= Thomas Letts =

English stationer and printer

Thomas Letts (1803 - 1873) was an English stationer and printer who popularised the diary. He was born at Stockwell, London, the son of John Letts, a bookbinder and printer of the Royal Exchange. In 1816, his father published ‘Letts's diary or bills owed book and almanack’ as the first commercially produced diary, which Thomas developed into dozens of differently printed and bound, annual publications.

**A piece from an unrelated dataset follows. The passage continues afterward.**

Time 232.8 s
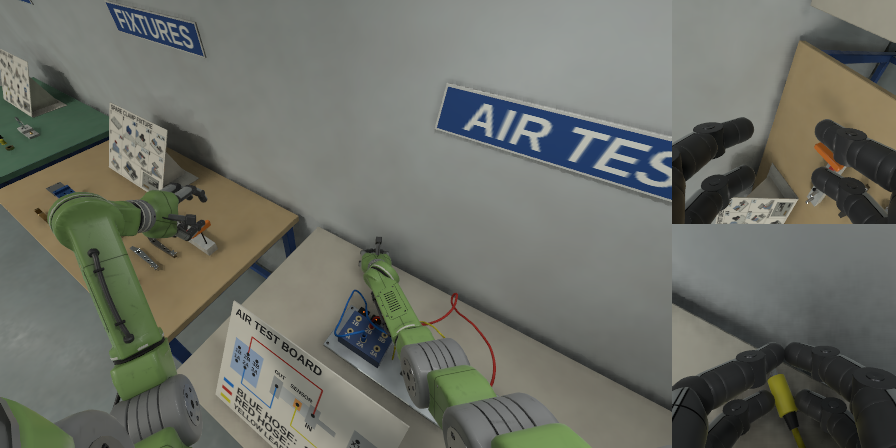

Thomas took over the family-owned company in 1835, printing a range of diaries that stretched from small pocket diaries to commercial foolscap folio one-day-per-page editions. Additionally, his factories at North Road, New Cross printed interest tables, specialist clerical and medical diaries, calendars, parliamentary registers, ledgers, and logbooks.

Letts' publications became ubiquitous, being used by many of the well-known Victorian writers and diarists who were well acquainted with the product range. For example, writing in the Cornhill Magazine, William Makepeace Thackeray noted he preferred a Letts No. 12 diary.

Thomas was joined in the family business by his son, Charles, and together they raised capital for expansion into a limited company in 1870, trading as 'Letts, Son & Co.' However Thomas died soon afterwards, being buried in West Norwood Cemetery in a Grade II listed monument.

The public company lost direction and went into liquidation in 1885. Charles reformed the company privately as Charles Letts & Co., trading profitably for the next century. In 2001, Letts acquired the Filofax Group.